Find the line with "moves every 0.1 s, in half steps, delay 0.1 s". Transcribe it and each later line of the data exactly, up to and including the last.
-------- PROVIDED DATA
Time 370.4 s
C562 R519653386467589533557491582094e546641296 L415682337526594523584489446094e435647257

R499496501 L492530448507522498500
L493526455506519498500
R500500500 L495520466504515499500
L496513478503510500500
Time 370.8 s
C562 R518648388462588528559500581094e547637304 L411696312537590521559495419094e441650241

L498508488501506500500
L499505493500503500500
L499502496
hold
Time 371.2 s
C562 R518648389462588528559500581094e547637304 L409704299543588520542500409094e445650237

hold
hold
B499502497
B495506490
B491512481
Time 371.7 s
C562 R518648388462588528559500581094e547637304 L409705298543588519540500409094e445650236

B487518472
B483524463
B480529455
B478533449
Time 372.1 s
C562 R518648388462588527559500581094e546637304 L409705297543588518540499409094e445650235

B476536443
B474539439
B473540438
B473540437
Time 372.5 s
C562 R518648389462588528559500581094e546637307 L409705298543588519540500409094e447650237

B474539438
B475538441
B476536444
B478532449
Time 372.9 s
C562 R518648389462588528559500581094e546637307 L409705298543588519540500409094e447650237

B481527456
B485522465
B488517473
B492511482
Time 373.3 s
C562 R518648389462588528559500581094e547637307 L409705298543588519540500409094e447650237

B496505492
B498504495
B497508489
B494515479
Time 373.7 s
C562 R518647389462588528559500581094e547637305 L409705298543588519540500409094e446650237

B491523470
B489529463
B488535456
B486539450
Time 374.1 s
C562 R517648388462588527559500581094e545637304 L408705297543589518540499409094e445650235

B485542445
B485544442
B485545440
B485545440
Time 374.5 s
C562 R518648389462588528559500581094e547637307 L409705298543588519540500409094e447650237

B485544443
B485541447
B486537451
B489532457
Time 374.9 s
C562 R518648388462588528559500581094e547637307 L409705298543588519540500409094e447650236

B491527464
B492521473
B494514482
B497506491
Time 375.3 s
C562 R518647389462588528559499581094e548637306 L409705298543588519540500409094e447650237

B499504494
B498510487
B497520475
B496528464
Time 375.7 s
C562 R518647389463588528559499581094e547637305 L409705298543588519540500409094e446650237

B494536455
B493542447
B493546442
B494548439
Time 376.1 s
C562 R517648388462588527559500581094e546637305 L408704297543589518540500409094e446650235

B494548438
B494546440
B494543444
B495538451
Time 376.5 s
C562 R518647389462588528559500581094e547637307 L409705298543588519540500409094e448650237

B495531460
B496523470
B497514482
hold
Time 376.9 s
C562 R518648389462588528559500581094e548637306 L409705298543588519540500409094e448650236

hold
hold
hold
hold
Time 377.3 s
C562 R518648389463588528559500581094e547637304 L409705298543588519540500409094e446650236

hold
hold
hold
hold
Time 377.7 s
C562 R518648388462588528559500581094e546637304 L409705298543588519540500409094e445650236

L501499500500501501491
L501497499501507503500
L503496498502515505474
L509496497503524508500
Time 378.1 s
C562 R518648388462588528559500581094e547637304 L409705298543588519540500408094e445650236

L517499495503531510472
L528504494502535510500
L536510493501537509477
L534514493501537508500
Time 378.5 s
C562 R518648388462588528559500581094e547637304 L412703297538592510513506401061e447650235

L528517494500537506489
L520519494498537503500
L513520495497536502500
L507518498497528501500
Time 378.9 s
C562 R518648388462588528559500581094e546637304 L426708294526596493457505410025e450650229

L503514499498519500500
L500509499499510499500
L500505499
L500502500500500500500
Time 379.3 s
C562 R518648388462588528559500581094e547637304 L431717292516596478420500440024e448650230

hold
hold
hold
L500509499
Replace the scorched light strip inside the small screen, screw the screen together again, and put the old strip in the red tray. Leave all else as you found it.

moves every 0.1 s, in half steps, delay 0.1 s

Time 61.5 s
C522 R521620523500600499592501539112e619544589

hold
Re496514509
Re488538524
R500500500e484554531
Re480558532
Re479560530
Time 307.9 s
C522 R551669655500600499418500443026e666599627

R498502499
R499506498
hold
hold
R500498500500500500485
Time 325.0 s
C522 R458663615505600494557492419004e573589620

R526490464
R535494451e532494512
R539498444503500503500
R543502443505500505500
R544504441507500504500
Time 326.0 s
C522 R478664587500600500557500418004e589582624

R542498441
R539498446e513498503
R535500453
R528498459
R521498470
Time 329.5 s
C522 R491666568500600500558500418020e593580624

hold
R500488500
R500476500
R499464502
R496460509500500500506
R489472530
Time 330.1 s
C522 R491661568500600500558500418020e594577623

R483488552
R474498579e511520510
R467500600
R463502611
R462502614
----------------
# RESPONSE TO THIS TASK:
moves every 0.1 s, in half steps, delay 0.1 s

Time 61.5 s
C522 R521620523500600499592501539112e619544589

hold
Re496514509
Re488538524
R500500500e484554531
Re480558532
Re479560530
Time 307.9 s
C522 R551669655500600499418500443026e666599627

R498502499
R499506498
hold
hold
R500498500500500500485
Time 325.0 s
C522 R458663615505600494557492419004e573589620

R526490464
R535494451e532494512
R539498444503500503500
R543502443505500505500
R544504441507500504500
Time 326.0 s
C522 R478664587500600500557500418004e589582624

R542498441
R539498446e513498503
R535500453
R528498459
R521498470
Time 329.5 s
C522 R491666568500600500558500418020e593580624

hold
R500488500
R500476500
R499464502
R496460509500500500506
R489472530
Time 330.1 s
C522 R491661568500600500558500418020e594577623

R483488552
R474498579e511520510
R467500600
R463502611
R462502614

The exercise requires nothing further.